The Fair Work Ombudsman should have more resources to monitor employers in construction and other industries who employ foreign workers on 457 visas and other visa classes as part of recommended changes to workplace relations laws which a key building industry lobby group criticises as failing to address critical employer concerns.

Releasing its draft report on the framework for workplace relations, the Productivity Commission says factors such as limited English skills and a lack of awareness with regard to basic rights meant foreign workers face special risk of exploitation despite being covered on the Fair Work Act, whilst an estimated 50,000 migrants who were working illegally were particularly vulnerable because of reluctance to report unsatisfactory working conditions to authorities.

It said the Fair Work Ombudsman should be given more resources to conduct investigations and audits and suggested that recommendations from a review of the 457 visa program last year including greater deterrents for employers be expanded to cover all employment related visa classes.

The Commission also said employers who abuse rights of migrant workers be forced to pay a fine equal to no less value than any underpayment of wages or conditions which occurred during a worker’s duration of employment as well as penalties for breaching the Migration Act – a move it said would address a current phenomenon whereby employers could still actually gain financially from hiring and exploiting migrant workers even where they get caught as employers are not required to pay the difference between what the worker was actually paid and the value of their entitlements under the Fair Work Act.
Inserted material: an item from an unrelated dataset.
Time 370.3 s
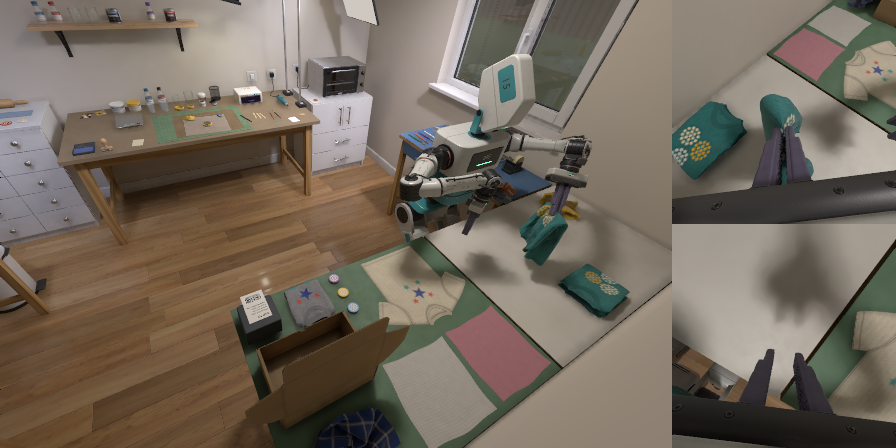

Meanwhile, the Commission made a number of recommendations on other matters which affect the construction sector, including:

  • Allowing a limited menu of bargaining options to address the most serious deficiencies of the enterprise bargaining system in terms of greenfields agreements
  • Tweaking rules relating to industrial action by simplifying overly complex ballot processes, tightening rules on aborted strikes and brief stoppages and providing employers with more graduated options for retaliatory action other than locking out the workforce
  • Recalibrating the test for sham contracting to make it less easy for employers to escape prosecution.

Overall, the Commission said Australia’s system for workplace relations was working well and needed ‘repair not replacement’.

It said whilst a number of deficiencies needed to be addressed, our labour market performance and flexibility was relatively favourable by global standards, with strike activity being low, remuneration levels being responsible to economic conditions and the existence of multiple forms of employment arrangements with flexible options for working.

However, building industry lobby groups expressed disappointment, saying the report failed to address concerns raised by the corporate sector particularly in the area of union-wide pattern bargaining practices.

“The Productivity Commission Draft Report on the industrial relations framework downplays a number of concerns expressed by employers about the capacity of the industrial relations system to deliver improved productivity, competitiveness and business investment,” Master Builders Australia Chief Executive Officer Wilhelm Harnisch said in a statement.

Throughout recent years, the foreign worker visa system has been the subject of significant contention, with unions claiming the system was ripe with abuse but employer groups defending the program as necessary in order to address skills shortages.

Earlier this year, Taiwanese company Chia Tung Development Corporation was ordered to pay more than $870,000 worth of back pay to migrant building workers on sites on the Narrabri and Illawarra.